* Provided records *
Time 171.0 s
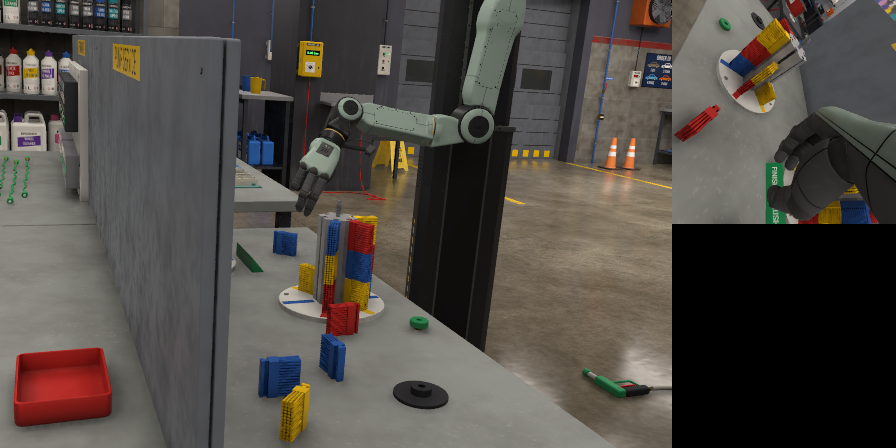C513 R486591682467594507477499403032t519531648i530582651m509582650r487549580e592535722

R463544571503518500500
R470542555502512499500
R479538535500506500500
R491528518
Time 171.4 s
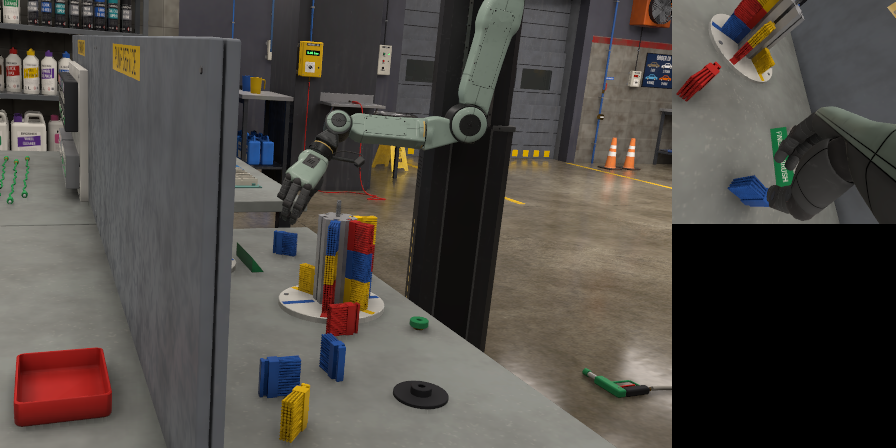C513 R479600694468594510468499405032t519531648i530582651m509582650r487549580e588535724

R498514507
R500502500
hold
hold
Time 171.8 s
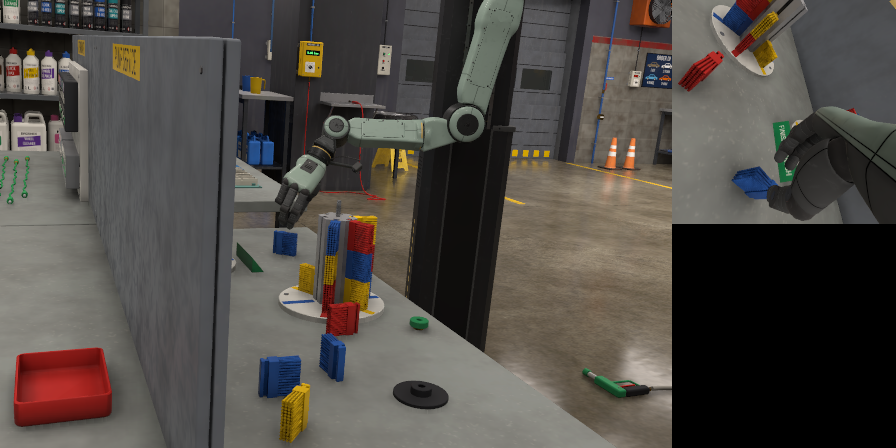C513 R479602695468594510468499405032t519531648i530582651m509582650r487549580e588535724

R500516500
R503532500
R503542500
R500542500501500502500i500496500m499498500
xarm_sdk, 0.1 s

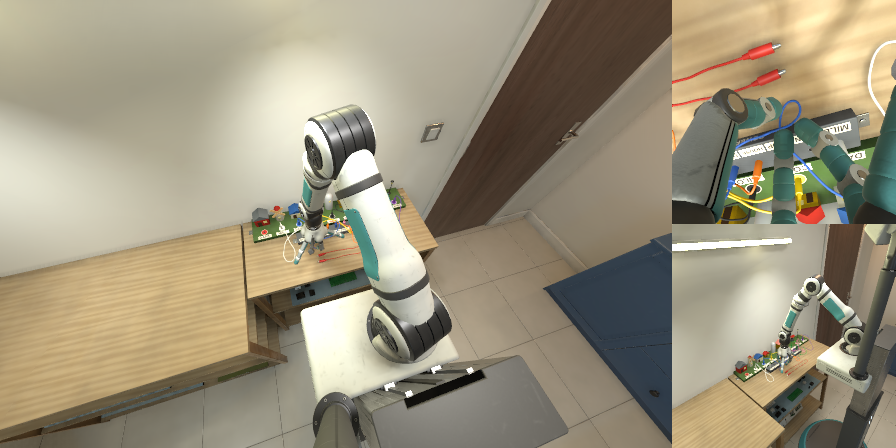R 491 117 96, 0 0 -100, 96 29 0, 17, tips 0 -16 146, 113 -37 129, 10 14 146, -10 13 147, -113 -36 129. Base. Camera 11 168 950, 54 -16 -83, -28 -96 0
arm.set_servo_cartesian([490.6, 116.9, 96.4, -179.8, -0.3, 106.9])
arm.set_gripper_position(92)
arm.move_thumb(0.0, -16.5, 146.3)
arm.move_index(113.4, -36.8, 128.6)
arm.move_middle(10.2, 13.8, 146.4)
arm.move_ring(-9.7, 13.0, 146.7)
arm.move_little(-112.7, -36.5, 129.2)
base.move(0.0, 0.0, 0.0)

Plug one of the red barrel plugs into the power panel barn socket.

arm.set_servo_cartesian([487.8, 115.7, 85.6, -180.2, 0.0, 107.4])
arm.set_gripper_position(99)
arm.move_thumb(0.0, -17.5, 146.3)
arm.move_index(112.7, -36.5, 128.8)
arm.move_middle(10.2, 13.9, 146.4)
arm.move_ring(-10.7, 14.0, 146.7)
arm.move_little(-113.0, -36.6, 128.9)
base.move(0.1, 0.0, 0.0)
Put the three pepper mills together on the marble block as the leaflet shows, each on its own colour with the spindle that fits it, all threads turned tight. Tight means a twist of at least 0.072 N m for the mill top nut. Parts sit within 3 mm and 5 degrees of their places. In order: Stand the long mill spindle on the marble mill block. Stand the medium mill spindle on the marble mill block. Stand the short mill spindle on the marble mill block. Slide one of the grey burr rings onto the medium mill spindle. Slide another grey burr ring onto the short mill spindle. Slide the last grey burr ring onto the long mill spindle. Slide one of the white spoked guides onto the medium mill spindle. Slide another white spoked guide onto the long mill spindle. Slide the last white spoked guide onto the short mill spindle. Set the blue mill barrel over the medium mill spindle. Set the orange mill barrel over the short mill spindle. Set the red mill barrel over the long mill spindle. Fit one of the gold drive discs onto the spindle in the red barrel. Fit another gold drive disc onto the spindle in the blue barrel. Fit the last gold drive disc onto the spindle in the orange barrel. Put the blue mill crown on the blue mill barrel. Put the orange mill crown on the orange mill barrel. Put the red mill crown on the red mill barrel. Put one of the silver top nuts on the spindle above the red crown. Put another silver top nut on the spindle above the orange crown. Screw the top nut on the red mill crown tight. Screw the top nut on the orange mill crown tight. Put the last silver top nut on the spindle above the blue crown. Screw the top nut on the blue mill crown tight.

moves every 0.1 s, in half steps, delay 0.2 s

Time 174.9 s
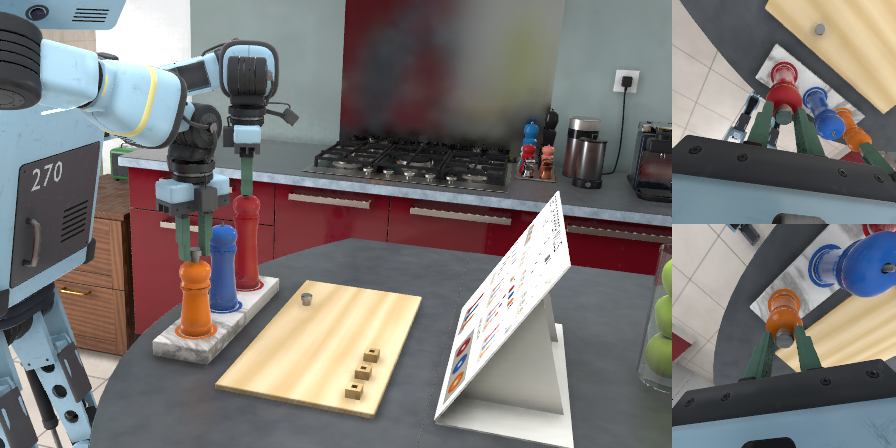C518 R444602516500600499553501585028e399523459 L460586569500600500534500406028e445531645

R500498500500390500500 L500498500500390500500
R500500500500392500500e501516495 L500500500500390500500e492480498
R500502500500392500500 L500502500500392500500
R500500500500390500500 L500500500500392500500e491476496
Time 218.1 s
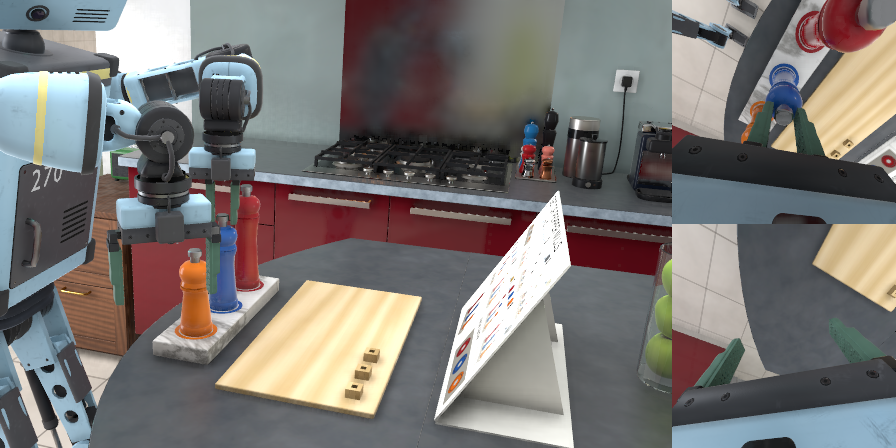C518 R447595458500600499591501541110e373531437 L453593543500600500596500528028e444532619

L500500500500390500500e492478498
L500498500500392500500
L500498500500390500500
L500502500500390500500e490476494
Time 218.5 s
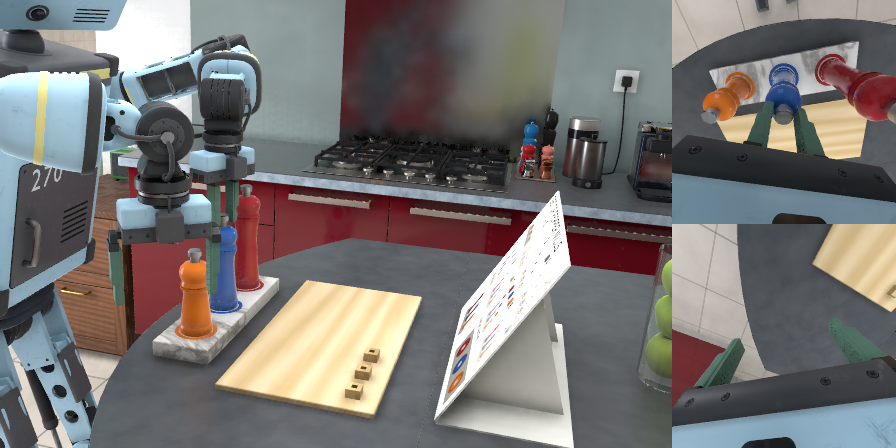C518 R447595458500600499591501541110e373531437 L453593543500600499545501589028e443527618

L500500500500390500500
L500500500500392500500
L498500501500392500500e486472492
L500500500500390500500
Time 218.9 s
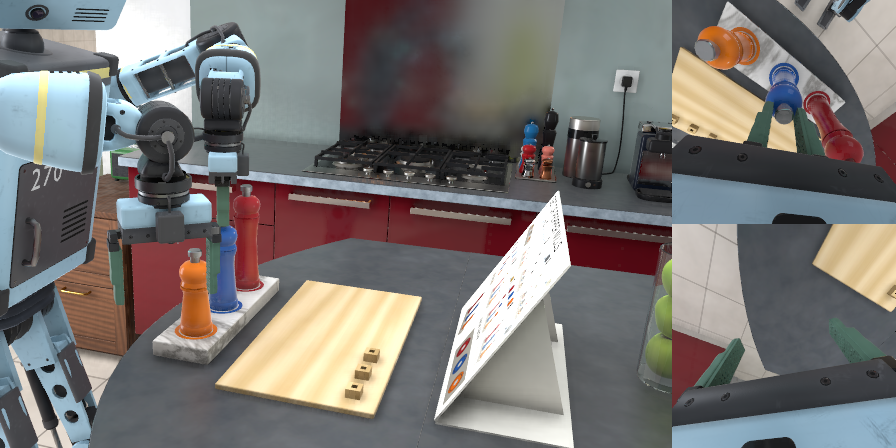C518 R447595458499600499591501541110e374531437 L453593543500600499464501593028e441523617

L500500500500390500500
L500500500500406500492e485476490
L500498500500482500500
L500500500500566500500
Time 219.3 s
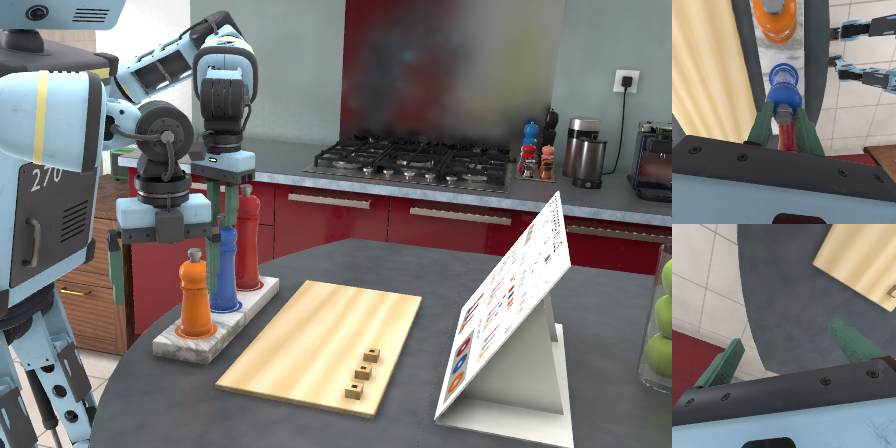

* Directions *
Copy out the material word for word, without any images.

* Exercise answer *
Time 171.0 s
C513 R486591682467594507477499403032t519531648i530582651m509582650r487549580e592535722

R463544571503518500500
R470542555502512499500
R479538535500506500500
R491528518
Time 171.4 s
C513 R479600694468594510468499405032t519531648i530582651m509582650r487549580e588535724

R498514507
R500502500
hold
hold
Time 171.8 s
C513 R479602695468594510468499405032t519531648i530582651m509582650r487549580e588535724

R500516500
R503532500
R503542500
R500542500501500502500i500496500m499498500
xarm_sdk, 0.1 s

R 491 117 96, 0 0 -100, 96 29 0, 17, tips 0 -16 146, 113 -37 129, 10 14 146, -10 13 147, -113 -36 129. Base. Camera 11 168 950, 54 -16 -83, -28 -96 0
arm.set_servo_cartesian([490.6, 116.9, 96.4, -179.8, -0.3, 106.9])
arm.set_gripper_position(92)
arm.move_thumb(0.0, -16.5, 146.3)
arm.move_index(113.4, -36.8, 128.6)
arm.move_middle(10.2, 13.8, 146.4)
arm.move_ring(-9.7, 13.0, 146.7)
arm.move_little(-112.7, -36.5, 129.2)
base.move(0.0, 0.0, 0.0)

Plug one of the red barrel plugs into the power panel barn socket.

arm.set_servo_cartesian([487.8, 115.7, 85.6, -180.2, 0.0, 107.4])
arm.set_gripper_position(99)
arm.move_thumb(0.0, -17.5, 146.3)
arm.move_index(112.7, -36.5, 128.8)
arm.move_middle(10.2, 13.9, 146.4)
arm.move_ring(-10.7, 14.0, 146.7)
arm.move_little(-113.0, -36.6, 128.9)
base.move(0.1, 0.0, 0.0)
Put the three pepper mills together on the marble block as the leaflet shows, each on its own colour with the spindle that fits it, all threads turned tight. Tight means a twist of at least 0.072 N m for the mill top nut. Parts sit within 3 mm and 5 degrees of their places. In order: Stand the long mill spindle on the marble mill block. Stand the medium mill spindle on the marble mill block. Stand the short mill spindle on the marble mill block. Slide one of the grey burr rings onto the medium mill spindle. Slide another grey burr ring onto the short mill spindle. Slide the last grey burr ring onto the long mill spindle. Slide one of the white spoked guides onto the medium mill spindle. Slide another white spoked guide onto the long mill spindle. Slide the last white spoked guide onto the short mill spindle. Set the blue mill barrel over the medium mill spindle. Set the orange mill barrel over the short mill spindle. Set the red mill barrel over the long mill spindle. Fit one of the gold drive discs onto the spindle in the red barrel. Fit another gold drive disc onto the spindle in the blue barrel. Fit the last gold drive disc onto the spindle in the orange barrel. Put the blue mill crown on the blue mill barrel. Put the orange mill crown on the orange mill barrel. Put the red mill crown on the red mill barrel. Put one of the silver top nuts on the spindle above the red crown. Put another silver top nut on the spindle above the orange crown. Screw the top nut on the red mill crown tight. Screw the top nut on the orange mill crown tight. Put the last silver top nut on the spindle above the blue crown. Screw the top nut on the blue mill crown tight.

moves every 0.1 s, in half steps, delay 0.2 s

Time 174.9 s
C518 R444602516500600499553501585028e399523459 L460586569500600500534500406028e445531645

R500498500500390500500 L500498500500390500500
R500500500500392500500e501516495 L500500500500390500500e492480498
R500502500500392500500 L500502500500392500500
R500500500500390500500 L500500500500392500500e491476496
Time 218.1 s
C518 R447595458500600499591501541110e373531437 L453593543500600500596500528028e444532619

L500500500500390500500e492478498
L500498500500392500500
L500498500500390500500
L500502500500390500500e490476494
Time 218.5 s
C518 R447595458500600499591501541110e373531437 L453593543500600499545501589028e443527618

L500500500500390500500
L500500500500392500500
L498500501500392500500e486472492
L500500500500390500500
Time 218.9 s
C518 R447595458499600499591501541110e374531437 L453593543500600499464501593028e441523617

L500500500500390500500
L500500500500406500492e485476490
L500498500500482500500
L500500500500566500500
Time 219.3 s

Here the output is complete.